Rippleのブラッド・ガーリングハウス最高経営責任者(CEO)は11日、米暗号資産規制法案「Clarity法」を批判してきたJPMorganのジェイミー・ダイモンCEOに反論した。対立の焦点は、ステーブルコイン保有者への利回り提供を認める条項で、銀行業界と暗号資産業界の利害が鋭くぶつかっている。
ブロックチェーンメディア「Decrypt」によると、ガーリングハウス氏は、ダイモン氏が法案の内容を実態以上に問題視していると指摘し、現行の事業構造を維持したいのであれば、その理由を明確に説明すべきだと主張した。

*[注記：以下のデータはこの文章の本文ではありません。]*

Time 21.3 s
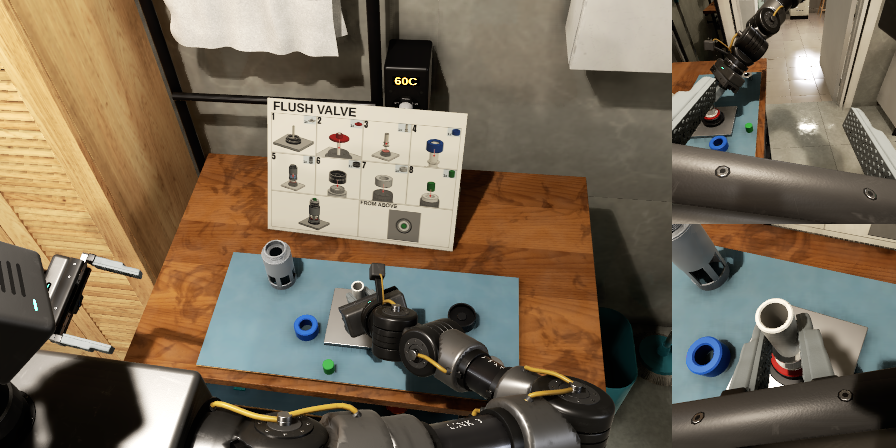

争点となっているのは、Clarity法に盛り込まれたステーブルコインの利回り提供を認める条項だ。Coinbaseなどの暗号資産取引所が、プラットフォーム上にステーブルコインを預けた利用者に報酬を付与できる内容とされる。ダイモン氏は、この仕組みが規制遵守を弱め、不正を招きかねないとして批判してきた。
これに対し、ガーリングハウス氏は「ダイモン氏はClarity法への支持を弱めるため、現実をゆがめている」と反論した。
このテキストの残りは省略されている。